Get Custom XML Part from a WordprocessingDocument

The code snippet displayed below assumes that namespace is unique for each CustomXml part. If this is true, I just check for the root node namespace only as displayed below:

C#
string namespaceUri= "http://schemas.microsoft.com/Test.Sample";

public static CustomXmlPart GetCustomXmlPart
	(MainDocumentPart mainPart, string namespaceUri)
{
CustomXmlPart result = null;

foreach (CustomXmlPart part in mainPart.CustomXmlParts)
{
using (XmlTextReader reader = 
	new XmlTextReader(part.GetStream(FileMode.Open, FileAccess.Read)))
{
XmlNodeType nodeType = reader.MoveToContent();
bool exists = reader.NamespaceURI.Equals(namespaceUri);                    
reader.Close();

if (exists)
{
result = part;
break;
}
}
}

return result;
}

Each Content Control Contains a Unique ID that is Assigned by Word upon Creation of the Content Control

Every content control will have a unique ID so you can associate that Content Control with a Custom XML part and achieve cool functionalities, otherwise it is impossible through Custom XML. But then everything has a negative side which may not affect in 95% of the cases, but in 5% it may cause some issues.
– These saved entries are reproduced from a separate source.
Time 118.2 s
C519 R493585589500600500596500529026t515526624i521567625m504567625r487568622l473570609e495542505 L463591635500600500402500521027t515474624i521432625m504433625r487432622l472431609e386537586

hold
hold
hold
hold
I'll discuss about one of the issues I faced and then an approach that worked.

I was implementing a lot of Word automation related tasks, e.g. copy/pasting content controls, merging documents having content controls and suddenly one of the test cases while doing merge operation failed. When I drilled further, I found that both the documents were having different Content Controls with the same IDs. So during merge (Library was using Microsoft.Office.Interop.Word 12.0), we are doing as displayed in the code snippet below:

C#
//Using Microsoft.Office.Interop.Word 12.0, 
//where Range can be Selection.Range, Document.Range etc.
string fileName = "testFileToInsert.docx";
range.InsertFile(fileName, ref m_Missing, ref m_Missing, ref m_Missing, ref m_Missing);

In this scenario for any Controls having the same ID in file, we are inserting Word automatically assigns them a new ID to make the Control ID unique across the document. As we had Custom XML parts associated to Content Controls in both the documents, I was not able to map the data to the Custom XML part now, i.e. if duplicate Control IDs are 10, 20 and Word now assigns 23356 and 45556, I was not able to figure out if 10 corresponds to 23356 or 45556. As I was not able to map a previous Id to a new Id, I was not able to extract the information I had in Custom XML part.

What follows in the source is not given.